The Dirty Little Secret Of Debt Consolidation Loans

If you're considering a debt consolidation loan, then there are a few things you should know. Don't consolidate until you've read this.

Want to know a secret about debt consolidation loans? They usually don't work. There's a lot of money to be made by promoting and arranging these loans, as well as the enormous hope that surrounds them, so you won't hear too much about how they don't work. Having worked in the mortgage business for many years, and seeing the process play out again and again, I can say on good authority that it usually doesn't work. Great idea in theory, but the reality looks radically different.

Nearly any kind of loan can work for debt consolidation - cash-out first mortgages, second mortgages, home equity lines of credit (HELOCs), unsecured loans, and even credit cards. But the problems usually aren't the loans themselves; it's the human factor.

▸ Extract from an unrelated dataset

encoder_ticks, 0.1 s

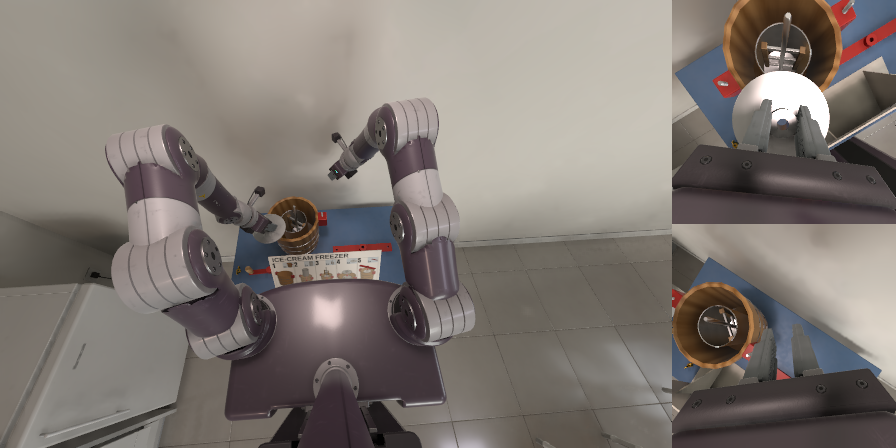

We expect consolidations to make our debt go away, and to do so painlessly. If it were possible then no one would have debt problems. The truth is if you're not feeling some pain during the consolidation you're probably headed in the wrong direction!

Why Debt Consolidation Doesn't Usually Work

There are a few factors sabotaging most debt consolidations, and they usually include one or more of the following:

The debtor's primary concern is usually with getting his monthly payments under control. The emphasis is on making the consolidation payment much lower than the combined payments on his old debts rather than on actual debt elimination.

Because the new payment is often substantially lower than the combination of payments on the debts that were paid off, the debtor quickly falls back into the familiar patterns of consumption and money management that got him into debt in the first place.

Most lenders are more concerned with monthly payment levels than with overall debt as well, and offers of new financing flood in to the consolidator, who in many ways is addicted to debt.

Consolidation is the process of converting short term debt (credit cards, auto loans and consumer loans) into long term debt; if a cash out mortgage is used, the debt is effectively converted to permanent debt.

The long repayment terms that accompany most debt consolidation loans - to keep the payments low - increases the likelihood of incurring major expenses that might involve new debt. Life is still happening while the consolidation is sitting out there.

An Example Debt Consolidation

To give an example, the typical debt consolidation profile looks something like this:

Borrower has a $100,000 first mortgage, a $25,000 home equity line of credit, $20,000 in loans on two cars, and $30,000 on various credit cards. Total debt: $175,000.

The monthly payment on the first mortgage is $1,000 (including taxes and insurance), the home equity line is $200, car loans total $700, and credit cards add another $700. Total: a budget-busting $2,600 per month!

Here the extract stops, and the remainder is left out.